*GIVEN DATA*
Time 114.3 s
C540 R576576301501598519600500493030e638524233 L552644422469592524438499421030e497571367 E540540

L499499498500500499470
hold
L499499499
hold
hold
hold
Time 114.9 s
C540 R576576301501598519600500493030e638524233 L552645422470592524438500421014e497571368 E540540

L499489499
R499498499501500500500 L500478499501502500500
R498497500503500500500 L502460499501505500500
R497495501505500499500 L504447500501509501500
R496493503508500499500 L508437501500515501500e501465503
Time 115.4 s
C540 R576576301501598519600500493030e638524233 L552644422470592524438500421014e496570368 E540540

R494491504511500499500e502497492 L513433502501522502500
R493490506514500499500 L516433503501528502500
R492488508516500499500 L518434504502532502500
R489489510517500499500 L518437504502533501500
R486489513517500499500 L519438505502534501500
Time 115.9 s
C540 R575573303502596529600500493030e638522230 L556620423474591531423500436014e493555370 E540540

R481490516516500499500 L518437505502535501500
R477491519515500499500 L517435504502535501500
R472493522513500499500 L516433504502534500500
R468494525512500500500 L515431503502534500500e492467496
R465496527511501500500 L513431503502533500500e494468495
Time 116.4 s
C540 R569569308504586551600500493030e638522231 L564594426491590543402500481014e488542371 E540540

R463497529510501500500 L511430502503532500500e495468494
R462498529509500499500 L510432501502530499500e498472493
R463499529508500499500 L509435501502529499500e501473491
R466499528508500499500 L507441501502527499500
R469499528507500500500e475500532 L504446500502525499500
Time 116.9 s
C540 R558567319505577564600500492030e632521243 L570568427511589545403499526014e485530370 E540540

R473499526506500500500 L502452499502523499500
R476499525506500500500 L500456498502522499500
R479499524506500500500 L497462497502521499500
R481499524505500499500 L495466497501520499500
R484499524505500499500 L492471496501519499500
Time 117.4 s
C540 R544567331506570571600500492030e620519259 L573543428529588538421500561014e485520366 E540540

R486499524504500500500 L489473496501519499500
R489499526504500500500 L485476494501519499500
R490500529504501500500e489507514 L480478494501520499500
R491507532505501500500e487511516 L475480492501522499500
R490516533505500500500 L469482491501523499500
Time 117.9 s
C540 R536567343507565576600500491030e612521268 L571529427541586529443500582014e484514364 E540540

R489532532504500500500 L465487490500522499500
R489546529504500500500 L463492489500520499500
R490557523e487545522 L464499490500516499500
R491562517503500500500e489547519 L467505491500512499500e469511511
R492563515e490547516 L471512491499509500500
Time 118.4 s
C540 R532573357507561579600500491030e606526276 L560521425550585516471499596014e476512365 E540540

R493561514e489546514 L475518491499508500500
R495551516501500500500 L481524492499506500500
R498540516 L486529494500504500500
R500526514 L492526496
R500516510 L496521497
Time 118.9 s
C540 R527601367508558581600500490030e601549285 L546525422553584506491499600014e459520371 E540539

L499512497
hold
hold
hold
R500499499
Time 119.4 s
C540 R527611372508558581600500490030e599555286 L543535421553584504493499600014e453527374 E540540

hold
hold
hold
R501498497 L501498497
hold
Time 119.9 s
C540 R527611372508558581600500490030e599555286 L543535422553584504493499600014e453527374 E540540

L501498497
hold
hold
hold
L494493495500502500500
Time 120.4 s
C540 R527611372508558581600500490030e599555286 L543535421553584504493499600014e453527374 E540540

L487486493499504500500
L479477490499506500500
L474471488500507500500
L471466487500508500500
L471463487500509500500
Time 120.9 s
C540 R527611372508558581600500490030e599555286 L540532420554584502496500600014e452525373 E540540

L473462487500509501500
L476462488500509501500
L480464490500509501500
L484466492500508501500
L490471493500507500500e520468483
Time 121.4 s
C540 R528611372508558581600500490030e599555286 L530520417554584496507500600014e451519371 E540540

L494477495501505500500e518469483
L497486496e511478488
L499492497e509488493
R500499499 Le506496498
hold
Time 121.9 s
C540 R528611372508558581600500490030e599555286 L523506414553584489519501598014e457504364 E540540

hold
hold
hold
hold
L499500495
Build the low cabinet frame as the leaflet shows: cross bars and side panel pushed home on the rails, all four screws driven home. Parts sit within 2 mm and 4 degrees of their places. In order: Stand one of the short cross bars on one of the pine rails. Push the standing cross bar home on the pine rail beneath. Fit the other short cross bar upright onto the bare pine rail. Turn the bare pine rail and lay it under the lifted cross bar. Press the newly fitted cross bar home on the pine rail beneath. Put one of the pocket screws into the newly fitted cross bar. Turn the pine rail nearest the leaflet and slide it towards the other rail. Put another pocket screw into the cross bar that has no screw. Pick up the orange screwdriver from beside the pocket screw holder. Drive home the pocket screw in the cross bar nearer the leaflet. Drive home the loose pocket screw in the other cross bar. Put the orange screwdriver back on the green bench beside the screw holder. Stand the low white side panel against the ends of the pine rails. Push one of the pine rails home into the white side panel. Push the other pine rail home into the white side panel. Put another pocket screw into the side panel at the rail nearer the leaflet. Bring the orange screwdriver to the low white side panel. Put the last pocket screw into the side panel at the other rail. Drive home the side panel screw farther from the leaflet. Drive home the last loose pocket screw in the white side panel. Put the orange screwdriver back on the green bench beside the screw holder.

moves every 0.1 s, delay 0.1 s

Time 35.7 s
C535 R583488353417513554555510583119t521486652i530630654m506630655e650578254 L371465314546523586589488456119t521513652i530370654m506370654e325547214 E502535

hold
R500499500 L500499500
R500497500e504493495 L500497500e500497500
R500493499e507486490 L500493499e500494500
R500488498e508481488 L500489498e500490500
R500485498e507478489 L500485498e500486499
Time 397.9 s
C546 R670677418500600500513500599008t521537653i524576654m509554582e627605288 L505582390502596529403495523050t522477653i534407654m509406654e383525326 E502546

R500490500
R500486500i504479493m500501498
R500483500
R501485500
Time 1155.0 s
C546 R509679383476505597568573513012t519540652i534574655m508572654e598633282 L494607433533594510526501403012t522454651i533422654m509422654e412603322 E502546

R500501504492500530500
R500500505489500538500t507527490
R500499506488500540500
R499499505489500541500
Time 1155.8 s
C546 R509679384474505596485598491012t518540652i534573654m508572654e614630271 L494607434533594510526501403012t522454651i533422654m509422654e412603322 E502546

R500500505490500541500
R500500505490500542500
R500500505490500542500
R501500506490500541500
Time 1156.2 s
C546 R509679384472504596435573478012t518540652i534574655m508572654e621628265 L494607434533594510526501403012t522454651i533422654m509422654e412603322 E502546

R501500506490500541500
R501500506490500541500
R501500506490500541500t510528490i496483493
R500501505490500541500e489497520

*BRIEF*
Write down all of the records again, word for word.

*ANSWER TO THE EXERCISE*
Time 114.3 s
C540 R576576301501598519600500493030e638524233 L552644422469592524438499421030e497571367 E540540

L499499498500500499470
hold
L499499499
hold
hold
hold
Time 114.9 s
C540 R576576301501598519600500493030e638524233 L552645422470592524438500421014e497571368 E540540

L499489499
R499498499501500500500 L500478499501502500500
R498497500503500500500 L502460499501505500500
R497495501505500499500 L504447500501509501500
R496493503508500499500 L508437501500515501500e501465503
Time 115.4 s
C540 R576576301501598519600500493030e638524233 L552644422470592524438500421014e496570368 E540540

R494491504511500499500e502497492 L513433502501522502500
R493490506514500499500 L516433503501528502500
R492488508516500499500 L518434504502532502500
R489489510517500499500 L518437504502533501500
R486489513517500499500 L519438505502534501500
Time 115.9 s
C540 R575573303502596529600500493030e638522230 L556620423474591531423500436014e493555370 E540540

R481490516516500499500 L518437505502535501500
R477491519515500499500 L517435504502535501500
R472493522513500499500 L516433504502534500500
R468494525512500500500 L515431503502534500500e492467496
R465496527511501500500 L513431503502533500500e494468495
Time 116.4 s
C540 R569569308504586551600500493030e638522231 L564594426491590543402500481014e488542371 E540540

R463497529510501500500 L511430502503532500500e495468494
R462498529509500499500 L510432501502530499500e498472493
R463499529508500499500 L509435501502529499500e501473491
R466499528508500499500 L507441501502527499500
R469499528507500500500e475500532 L504446500502525499500
Time 116.9 s
C540 R558567319505577564600500492030e632521243 L570568427511589545403499526014e485530370 E540540

R473499526506500500500 L502452499502523499500
R476499525506500500500 L500456498502522499500
R479499524506500500500 L497462497502521499500
R481499524505500499500 L495466497501520499500
R484499524505500499500 L492471496501519499500
Time 117.4 s
C540 R544567331506570571600500492030e620519259 L573543428529588538421500561014e485520366 E540540

R486499524504500500500 L489473496501519499500
R489499526504500500500 L485476494501519499500
R490500529504501500500e489507514 L480478494501520499500
R491507532505501500500e487511516 L475480492501522499500
R490516533505500500500 L469482491501523499500
Time 117.9 s
C540 R536567343507565576600500491030e612521268 L571529427541586529443500582014e484514364 E540540

R489532532504500500500 L465487490500522499500
R489546529504500500500 L463492489500520499500
R490557523e487545522 L464499490500516499500
R491562517503500500500e489547519 L467505491500512499500e469511511
R492563515e490547516 L471512491499509500500
Time 118.4 s
C540 R532573357507561579600500491030e606526276 L560521425550585516471499596014e476512365 E540540

R493561514e489546514 L475518491499508500500
R495551516501500500500 L481524492499506500500
R498540516 L486529494500504500500
R500526514 L492526496
R500516510 L496521497
Time 118.9 s
C540 R527601367508558581600500490030e601549285 L546525422553584506491499600014e459520371 E540539

L499512497
hold
hold
hold
R500499499
Time 119.4 s
C540 R527611372508558581600500490030e599555286 L543535421553584504493499600014e453527374 E540540

hold
hold
hold
R501498497 L501498497
hold
Time 119.9 s
C540 R527611372508558581600500490030e599555286 L543535422553584504493499600014e453527374 E540540

L501498497
hold
hold
hold
L494493495500502500500
Time 120.4 s
C540 R527611372508558581600500490030e599555286 L543535421553584504493499600014e453527374 E540540

L487486493499504500500
L479477490499506500500
L474471488500507500500
L471466487500508500500
L471463487500509500500
Time 120.9 s
C540 R527611372508558581600500490030e599555286 L540532420554584502496500600014e452525373 E540540

L473462487500509501500
L476462488500509501500
L480464490500509501500
L484466492500508501500
L490471493500507500500e520468483
Time 121.4 s
C540 R528611372508558581600500490030e599555286 L530520417554584496507500600014e451519371 E540540

L494477495501505500500e518469483
L497486496e511478488
L499492497e509488493
R500499499 Le506496498
hold
Time 121.9 s
C540 R528611372508558581600500490030e599555286 L523506414553584489519501598014e457504364 E540540

hold
hold
hold
hold
L499500495
Build the low cabinet frame as the leaflet shows: cross bars and side panel pushed home on the rails, all four screws driven home. Parts sit within 2 mm and 4 degrees of their places. In order: Stand one of the short cross bars on one of the pine rails. Push the standing cross bar home on the pine rail beneath. Fit the other short cross bar upright onto the bare pine rail. Turn the bare pine rail and lay it under the lifted cross bar. Press the newly fitted cross bar home on the pine rail beneath. Put one of the pocket screws into the newly fitted cross bar. Turn the pine rail nearest the leaflet and slide it towards the other rail. Put another pocket screw into the cross bar that has no screw. Pick up the orange screwdriver from beside the pocket screw holder. Drive home the pocket screw in the cross bar nearer the leaflet. Drive home the loose pocket screw in the other cross bar. Put the orange screwdriver back on the green bench beside the screw holder. Stand the low white side panel against the ends of the pine rails. Push one of the pine rails home into the white side panel. Push the other pine rail home into the white side panel. Put another pocket screw into the side panel at the rail nearer the leaflet. Bring the orange screwdriver to the low white side panel. Put the last pocket screw into the side panel at the other rail. Drive home the side panel screw farther from the leaflet. Drive home the last loose pocket screw in the white side panel. Put the orange screwdriver back on the green bench beside the screw holder.

moves every 0.1 s, delay 0.1 s

Time 35.7 s
C535 R583488353417513554555510583119t521486652i530630654m506630655e650578254 L371465314546523586589488456119t521513652i530370654m506370654e325547214 E502535

hold
R500499500 L500499500
R500497500e504493495 L500497500e500497500
R500493499e507486490 L500493499e500494500
R500488498e508481488 L500489498e500490500
R500485498e507478489 L500485498e500486499
Time 397.9 s
C546 R670677418500600500513500599008t521537653i524576654m509554582e627605288 L505582390502596529403495523050t522477653i534407654m509406654e383525326 E502546

R500490500
R500486500i504479493m500501498
R500483500
R501485500
Time 1155.0 s
C546 R509679383476505597568573513012t519540652i534574655m508572654e598633282 L494607433533594510526501403012t522454651i533422654m509422654e412603322 E502546

R500501504492500530500
R500500505489500538500t507527490
R500499506488500540500
R499499505489500541500
Time 1155.8 s
C546 R509679384474505596485598491012t518540652i534573654m508572654e614630271 L494607434533594510526501403012t522454651i533422654m509422654e412603322 E502546

R500500505490500541500
R500500505490500542500
R500500505490500542500
R501500506490500541500
Time 1156.2 s
C546 R509679384472504596435573478012t518540652i534574655m508572654e621628265 L494607434533594510526501403012t522454651i533422654m509422654e412603322 E502546

R501500506490500541500
R501500506490500541500
R501500506490500541500t510528490i496483493
R500501505490500541500e489497520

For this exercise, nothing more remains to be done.